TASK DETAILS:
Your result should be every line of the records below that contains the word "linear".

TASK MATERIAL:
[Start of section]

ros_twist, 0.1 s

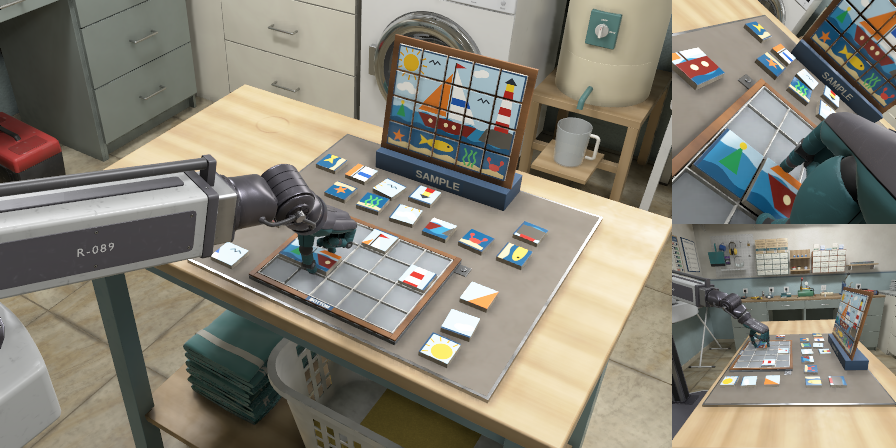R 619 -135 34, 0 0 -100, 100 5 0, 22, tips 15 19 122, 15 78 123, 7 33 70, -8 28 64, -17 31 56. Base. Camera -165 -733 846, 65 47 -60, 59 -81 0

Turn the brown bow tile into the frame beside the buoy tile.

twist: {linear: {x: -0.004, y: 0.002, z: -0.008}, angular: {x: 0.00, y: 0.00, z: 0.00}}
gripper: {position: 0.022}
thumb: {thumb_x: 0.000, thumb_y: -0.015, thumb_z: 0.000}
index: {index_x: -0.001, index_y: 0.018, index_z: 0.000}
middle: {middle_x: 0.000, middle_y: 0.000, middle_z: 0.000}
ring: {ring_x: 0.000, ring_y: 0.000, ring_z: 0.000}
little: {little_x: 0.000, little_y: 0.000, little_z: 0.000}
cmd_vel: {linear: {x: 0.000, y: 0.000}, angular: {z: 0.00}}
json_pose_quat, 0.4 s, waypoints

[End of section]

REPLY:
twist: {linear: {x: -0.004, y: 0.002, z: -0.008}, angular: {x: 0.00, y: 0.00, z: 0.00}}
cmd_vel: {linear: {x: 0.000, y: 0.000}, angular: {z: 0.00}}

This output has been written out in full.